Zuzanna                      Frankiewicz 

copyright Zuzanna Frankiewicz 2021

UZDRAWIANIE                      FOTOGRAFIĄ

UZDRAWIANIE                       FOTOGRAFIĄ

Ja: Co czułaś w trakcie naszej sesji?

I: Zanim przyszłam na sesje miałam w sobie niepokój, ponieważ wizja aktów wywoływała u mnie strach. Myślę, że nie tylko u mnie, pewnie wiele kobiet tak ma. Ale sama byłam zaskoczona tym, że ten strach gdzieś zniknął w trakcie robienia zdjęć. Myślę, że to była kwestia tego, kto robił mi zdjęcia. Czułam, że masz wokół siebie kobiety, które Ci ufają, więc twoja obecność pozwalała mi poczuć się dobrze i inspirowała mnie do wspólnego tworzenia. Ta sesja miała dla mnie bardzo szczególne znaczenie w kontekście otwarcia się na swoją kobiecość. Czułam się połączona z miejscem, w którym robiłyśmy zdjęcia. Wszystkie te czynniki dawały mi poczucie komfortu i balansu.
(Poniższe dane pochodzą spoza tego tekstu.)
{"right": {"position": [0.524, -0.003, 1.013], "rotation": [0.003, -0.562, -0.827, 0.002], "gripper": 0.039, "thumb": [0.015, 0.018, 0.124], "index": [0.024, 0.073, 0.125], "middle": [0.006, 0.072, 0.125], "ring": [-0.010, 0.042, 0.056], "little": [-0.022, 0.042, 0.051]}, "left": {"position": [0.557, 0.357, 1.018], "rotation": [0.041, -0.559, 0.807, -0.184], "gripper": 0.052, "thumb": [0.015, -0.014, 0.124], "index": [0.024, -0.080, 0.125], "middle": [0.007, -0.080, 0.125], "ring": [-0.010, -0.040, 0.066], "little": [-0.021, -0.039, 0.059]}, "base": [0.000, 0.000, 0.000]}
Ja: Pamiętam, że Ty też mnie zaskoczyłaś tym, że o godzinie siedemnastej w październiku ochoczo wskoczyłaś do wody. Wtedy tak naprawdę ta sesja się otworzyła , ponieważ Ty czułaś się po prostu dobrze i bezpiecznie w wodzie. Uwielbiam tego typu spontaniczność i odkrywanie, co komu jest bliskie.

I: Pomyślałam, że będzie szkoda jeśli nie wejdę do wody, zresztą bardzo lubię w niej przebywać

Ja: Mówiłaś o tym, że ta sesja była dla Ciebie szczególna, czy rozwiniesz to?

I: Była dla mnie ważna pod względem akceptacji swojego ciała od strony wizualnej. Nie zdarza się nam często patrzeć na siebie, na swoje ciało, a myślę, że dla kobiety to jest ważne. Jak oglądałam te zdjęcia to zauważyłam, że zaczęłam siebie oceniać, to całkiem naturalne, że wciąż siebie oceniamy. Ale postanowiłam przyjąć to, co o sobie uważam i to było dla mnie ważne.

Ja: O to właśnie chodzi, żeby przyjąć siebie, popatrzeć bardziej przyjaznym okiem i móc powiedzieć "okej, nie podoba mi się to i to, ale nie chce innego ciała, bo nie czułabym się w sobie". A czy jest coś z czego jesteś zadowolona/ dumna w kontekście naszych zdjęć?

I: Najbardziej zadowolona jestem z tego, że pozbyłam się przekonania, ze nie mogę pozować. Zdałam sobie sprawę, że nie muszę się bać aparatu i że mogę otworzyć się na moc ekspresji siebie.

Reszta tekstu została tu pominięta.